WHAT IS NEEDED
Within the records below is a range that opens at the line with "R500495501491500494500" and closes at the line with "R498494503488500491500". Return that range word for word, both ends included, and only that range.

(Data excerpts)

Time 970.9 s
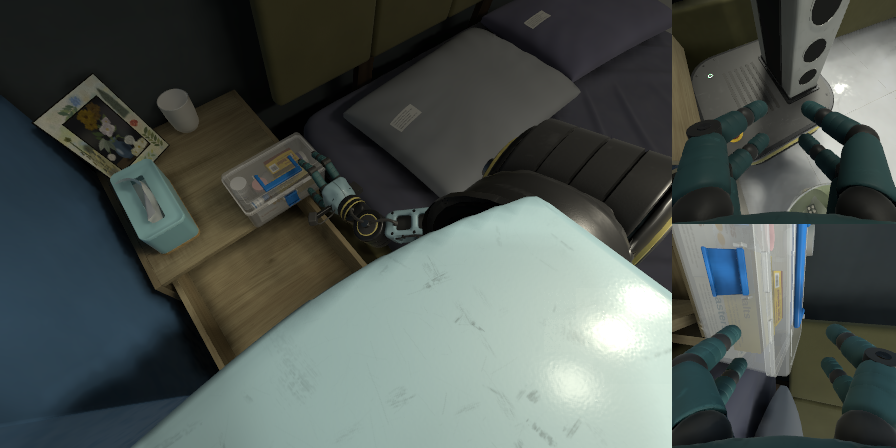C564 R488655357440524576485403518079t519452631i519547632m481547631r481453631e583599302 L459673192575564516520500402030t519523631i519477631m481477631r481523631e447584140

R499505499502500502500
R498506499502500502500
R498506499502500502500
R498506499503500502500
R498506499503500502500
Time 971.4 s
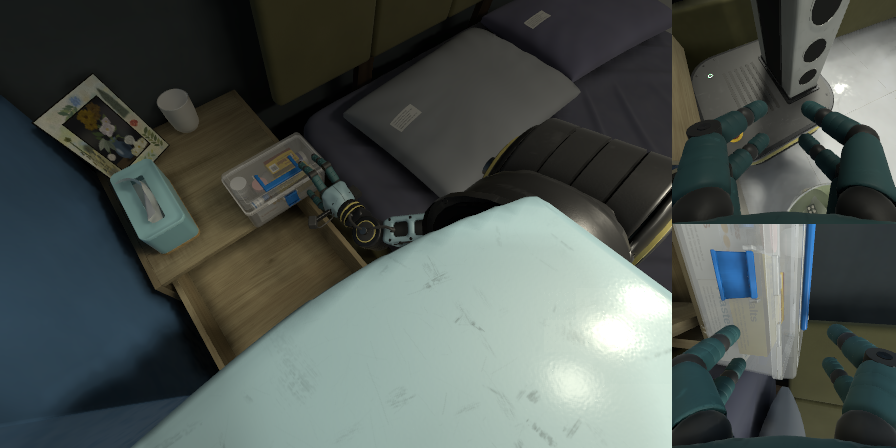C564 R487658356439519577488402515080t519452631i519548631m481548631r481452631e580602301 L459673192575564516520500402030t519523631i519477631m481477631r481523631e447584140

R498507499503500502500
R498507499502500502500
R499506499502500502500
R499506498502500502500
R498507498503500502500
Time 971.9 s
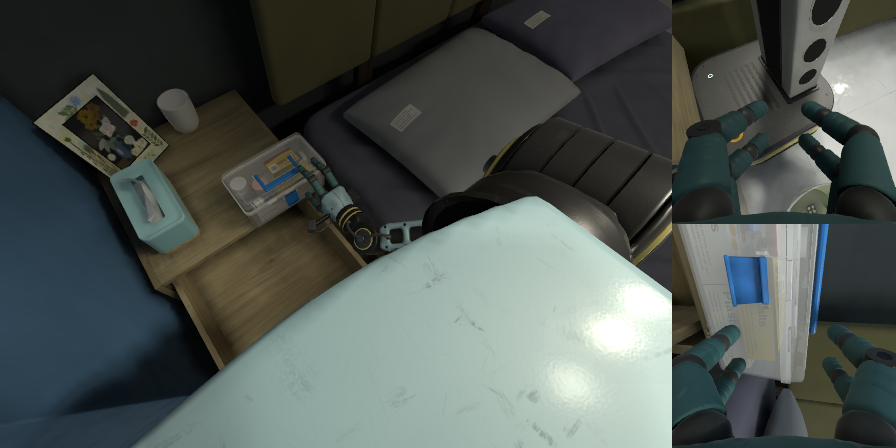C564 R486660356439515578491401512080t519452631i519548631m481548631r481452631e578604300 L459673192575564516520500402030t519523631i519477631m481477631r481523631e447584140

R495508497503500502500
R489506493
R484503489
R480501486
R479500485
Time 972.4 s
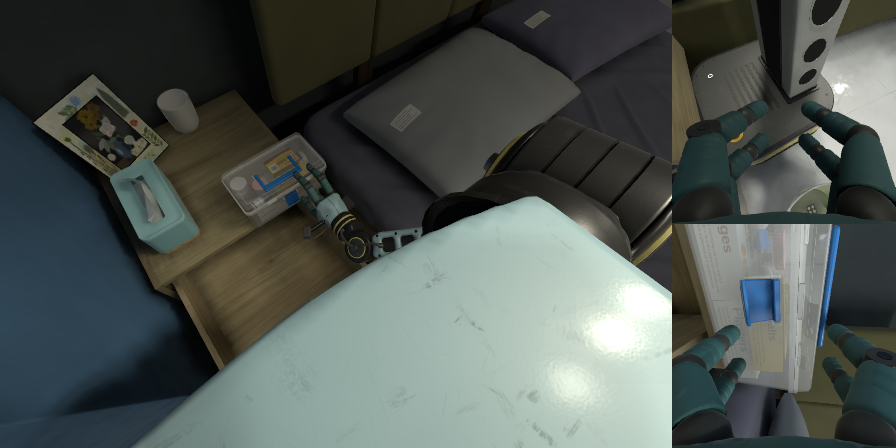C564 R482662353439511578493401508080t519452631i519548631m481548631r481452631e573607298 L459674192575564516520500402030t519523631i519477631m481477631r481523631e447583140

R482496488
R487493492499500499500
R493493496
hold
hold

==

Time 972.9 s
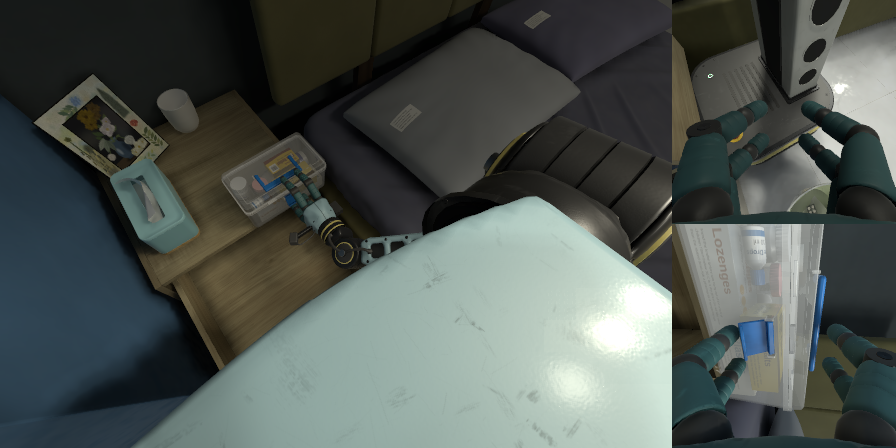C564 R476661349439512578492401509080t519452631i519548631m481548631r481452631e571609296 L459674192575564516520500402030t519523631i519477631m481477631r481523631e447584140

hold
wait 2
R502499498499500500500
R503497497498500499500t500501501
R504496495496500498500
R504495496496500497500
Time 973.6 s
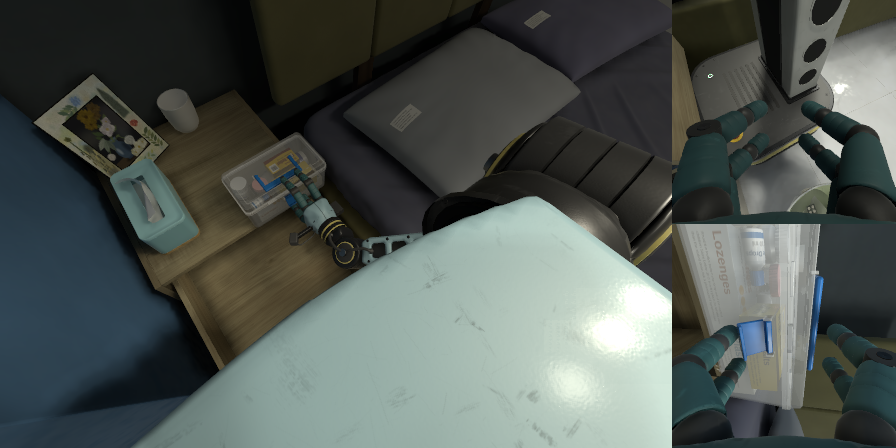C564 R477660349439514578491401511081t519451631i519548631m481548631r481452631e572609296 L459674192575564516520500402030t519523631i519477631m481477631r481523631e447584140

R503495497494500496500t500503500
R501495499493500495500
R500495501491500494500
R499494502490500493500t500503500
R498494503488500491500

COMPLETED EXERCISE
R500495501491500494500
R499494502490500493500t500503500
R498494503488500491500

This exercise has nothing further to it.